Author: Habel, J.; Chua, B.; Kedzierski, L.; Selva, K.; Damelang, T.; Haycroft, E.; Nguyen, T. H. O.; Koay, H.-F.; Nicholson, S.; McQuilten, H.; Jia, X.; Allen, L.; Hensen, L.; Zhang, W.; van de Sandt, C.; Neil, J.; Amanat, F.; Krammer, F.; Wragg, K.; Juno, J. A.; Wheatley, A. K.; Tan, H.-X.; Pell, G.; Audsley, J.; Thevarajan, I.; Denholm, J.; Subbarao, K.; Godfrey, D.; Cheng, A.; Tong, S.; Bond, K.; Williamson, D.; James, F.; Holmes, N.; Smibert, O.; Trubiano, J. A.; Gordon, C.; Chung, A. A.; Whitehead, C.; Kent, S.; Lappas, M.; Rowntree, L.; Kedzierska, K.

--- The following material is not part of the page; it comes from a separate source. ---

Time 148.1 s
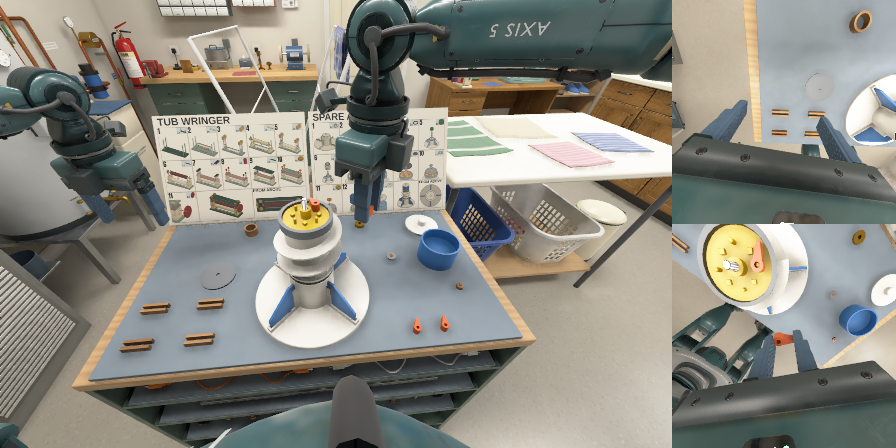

Title: Integrated immune networks in SARS-CoV-2 infected pregnant women reveal differential NK cell and unconventional T cell activation Cord-id: 80cozc1d Document date: 2021_8_23
ID: 80cozc1d
Snippet: Although pregnancy poses a greater risk for severe COVID-19, the underlying immunological changes associated with SARS-CoV-2 infection during pregnancy are poorly understood. We defined immune responses to SARS-CoV-2 in pregnant and non-pregnant women during acute and convalescent COVID-19 up to 258 days post symptom onset, quantifying 217 immunological parameters. Additionally, matched maternal and cord blood were collected from COVID-19 convalescent pregnancies. Although serological responses
Document: Although pregnancy poses a greater risk for severe COVID-19, the underlying immunological changes associated with SARS-CoV-2 infection during pregnancy are poorly understood. We defined immune responses to SARS-CoV-2 in pregnant and non-pregnant women during acute and convalescent COVID-19 up to 258 days post symptom onset, quantifying 217 immunological parameters. Additionally, matched maternal and cord blood were collected from COVID-19 convalescent pregnancies. Although serological responses to SARS-CoV-2 were similar in pregnant and non-pregnant women, cellular immune analyses revealed marked differences in key NK cell and unconventional T cell responses during COVID-19 in pregnant women. While NK cells, {gamma}{delta} T cells and MAIT cells displayed pre-activated phenotypes in healthy pregnant women when compared to non-pregnant age-matched women, activation profiles of these pre-activated NK and unconventional T cells remained unchanged at acute and convalescent COVID-19 in pregnancy. Conversely, activation dynamics of NK and unconventional T cells were prototypical in non-pregnant women in COVID-19. In contrast, activation of {beta} CD4+ and CD8+ T cells, T follicular helper cells and antibody-secreting cells was similar in pregnant and non-pregnant women with COVID-19. Elevated levels of IL-1{beta}, IFN-{gamma}, IL-8, IL-18 and IL-33 were also found in pregnant women in their healthy state, and these cytokine levels remained elevated during acute and convalescent COVID-19. Collectively, our study provides the first comprehensive map of longitudinal immunological responses to SARS-CoV-2 infection in pregnant women, providing insights into patient management and education during COVID-19 pregnancy.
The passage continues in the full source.